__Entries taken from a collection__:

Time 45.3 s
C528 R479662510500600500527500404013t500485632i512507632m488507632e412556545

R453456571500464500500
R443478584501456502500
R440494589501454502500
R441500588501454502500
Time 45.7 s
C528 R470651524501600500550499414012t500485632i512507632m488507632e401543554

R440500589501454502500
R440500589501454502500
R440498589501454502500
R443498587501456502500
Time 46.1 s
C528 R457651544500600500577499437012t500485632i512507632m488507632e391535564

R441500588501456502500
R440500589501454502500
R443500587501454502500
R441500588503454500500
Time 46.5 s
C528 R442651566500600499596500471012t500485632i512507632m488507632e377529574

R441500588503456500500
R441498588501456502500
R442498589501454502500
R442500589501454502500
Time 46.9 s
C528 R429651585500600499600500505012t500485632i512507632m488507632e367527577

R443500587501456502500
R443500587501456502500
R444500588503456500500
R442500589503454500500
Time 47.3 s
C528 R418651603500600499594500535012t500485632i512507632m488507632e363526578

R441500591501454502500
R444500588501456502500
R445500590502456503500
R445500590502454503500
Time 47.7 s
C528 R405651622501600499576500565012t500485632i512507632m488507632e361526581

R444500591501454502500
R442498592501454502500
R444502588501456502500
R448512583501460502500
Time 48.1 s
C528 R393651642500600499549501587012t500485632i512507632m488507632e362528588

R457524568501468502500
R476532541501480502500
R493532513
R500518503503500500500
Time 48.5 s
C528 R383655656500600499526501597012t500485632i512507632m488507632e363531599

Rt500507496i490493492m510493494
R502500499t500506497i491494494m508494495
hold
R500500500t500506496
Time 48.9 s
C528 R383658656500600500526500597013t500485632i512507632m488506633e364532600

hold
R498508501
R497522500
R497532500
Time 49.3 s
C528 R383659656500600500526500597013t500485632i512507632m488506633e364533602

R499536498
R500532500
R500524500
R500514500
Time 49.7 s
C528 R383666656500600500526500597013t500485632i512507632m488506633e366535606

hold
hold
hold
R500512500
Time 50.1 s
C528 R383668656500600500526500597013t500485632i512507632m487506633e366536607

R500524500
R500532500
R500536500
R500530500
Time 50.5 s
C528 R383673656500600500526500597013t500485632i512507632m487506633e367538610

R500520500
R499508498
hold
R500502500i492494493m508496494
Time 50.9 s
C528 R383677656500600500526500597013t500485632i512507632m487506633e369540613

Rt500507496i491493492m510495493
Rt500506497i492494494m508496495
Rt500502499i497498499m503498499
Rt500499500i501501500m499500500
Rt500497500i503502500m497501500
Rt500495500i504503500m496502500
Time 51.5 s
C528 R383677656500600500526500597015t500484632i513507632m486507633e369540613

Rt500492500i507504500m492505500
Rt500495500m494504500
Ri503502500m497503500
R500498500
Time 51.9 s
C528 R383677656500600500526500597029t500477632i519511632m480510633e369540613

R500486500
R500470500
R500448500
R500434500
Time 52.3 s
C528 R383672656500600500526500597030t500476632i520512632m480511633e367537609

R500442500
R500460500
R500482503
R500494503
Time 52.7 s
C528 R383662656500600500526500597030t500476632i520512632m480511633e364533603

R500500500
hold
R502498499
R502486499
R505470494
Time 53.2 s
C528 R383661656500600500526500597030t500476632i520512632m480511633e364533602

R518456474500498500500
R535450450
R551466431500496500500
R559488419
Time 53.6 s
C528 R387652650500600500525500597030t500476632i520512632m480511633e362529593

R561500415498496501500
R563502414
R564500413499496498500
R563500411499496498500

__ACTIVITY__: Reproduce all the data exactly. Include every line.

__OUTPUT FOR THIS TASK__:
Time 45.3 s
C528 R479662510500600500527500404013t500485632i512507632m488507632e412556545

R453456571500464500500
R443478584501456502500
R440494589501454502500
R441500588501454502500
Time 45.7 s
C528 R470651524501600500550499414012t500485632i512507632m488507632e401543554

R440500589501454502500
R440500589501454502500
R440498589501454502500
R443498587501456502500
Time 46.1 s
C528 R457651544500600500577499437012t500485632i512507632m488507632e391535564

R441500588501456502500
R440500589501454502500
R443500587501454502500
R441500588503454500500
Time 46.5 s
C528 R442651566500600499596500471012t500485632i512507632m488507632e377529574

R441500588503456500500
R441498588501456502500
R442498589501454502500
R442500589501454502500
Time 46.9 s
C528 R429651585500600499600500505012t500485632i512507632m488507632e367527577

R443500587501456502500
R443500587501456502500
R444500588503456500500
R442500589503454500500
Time 47.3 s
C528 R418651603500600499594500535012t500485632i512507632m488507632e363526578

R441500591501454502500
R444500588501456502500
R445500590502456503500
R445500590502454503500
Time 47.7 s
C528 R405651622501600499576500565012t500485632i512507632m488507632e361526581

R444500591501454502500
R442498592501454502500
R444502588501456502500
R448512583501460502500
Time 48.1 s
C528 R393651642500600499549501587012t500485632i512507632m488507632e362528588

R457524568501468502500
R476532541501480502500
R493532513
R500518503503500500500
Time 48.5 s
C528 R383655656500600499526501597012t500485632i512507632m488507632e363531599

Rt500507496i490493492m510493494
R502500499t500506497i491494494m508494495
hold
R500500500t500506496
Time 48.9 s
C528 R383658656500600500526500597013t500485632i512507632m488506633e364532600

hold
R498508501
R497522500
R497532500
Time 49.3 s
C528 R383659656500600500526500597013t500485632i512507632m488506633e364533602

R499536498
R500532500
R500524500
R500514500
Time 49.7 s
C528 R383666656500600500526500597013t500485632i512507632m488506633e366535606

hold
hold
hold
R500512500
Time 50.1 s
C528 R383668656500600500526500597013t500485632i512507632m487506633e366536607

R500524500
R500532500
R500536500
R500530500
Time 50.5 s
C528 R383673656500600500526500597013t500485632i512507632m487506633e367538610

R500520500
R499508498
hold
R500502500i492494493m508496494
Time 50.9 s
C528 R383677656500600500526500597013t500485632i512507632m487506633e369540613

Rt500507496i491493492m510495493
Rt500506497i492494494m508496495
Rt500502499i497498499m503498499
Rt500499500i501501500m499500500
Rt500497500i503502500m497501500
Rt500495500i504503500m496502500
Time 51.5 s
C528 R383677656500600500526500597015t500484632i513507632m486507633e369540613

Rt500492500i507504500m492505500
Rt500495500m494504500
Ri503502500m497503500
R500498500
Time 51.9 s
C528 R383677656500600500526500597029t500477632i519511632m480510633e369540613

R500486500
R500470500
R500448500
R500434500
Time 52.3 s
C528 R383672656500600500526500597030t500476632i520512632m480511633e367537609

R500442500
R500460500
R500482503
R500494503
Time 52.7 s
C528 R383662656500600500526500597030t500476632i520512632m480511633e364533603

R500500500
hold
R502498499
R502486499
R505470494
Time 53.2 s
C528 R383661656500600500526500597030t500476632i520512632m480511633e364533602

R518456474500498500500
R535450450
R551466431500496500500
R559488419
Time 53.6 s
C528 R387652650500600500525500597030t500476632i520512632m480511633e362529593

R561500415498496501500
R563502414
R564500413499496498500
R563500411499496498500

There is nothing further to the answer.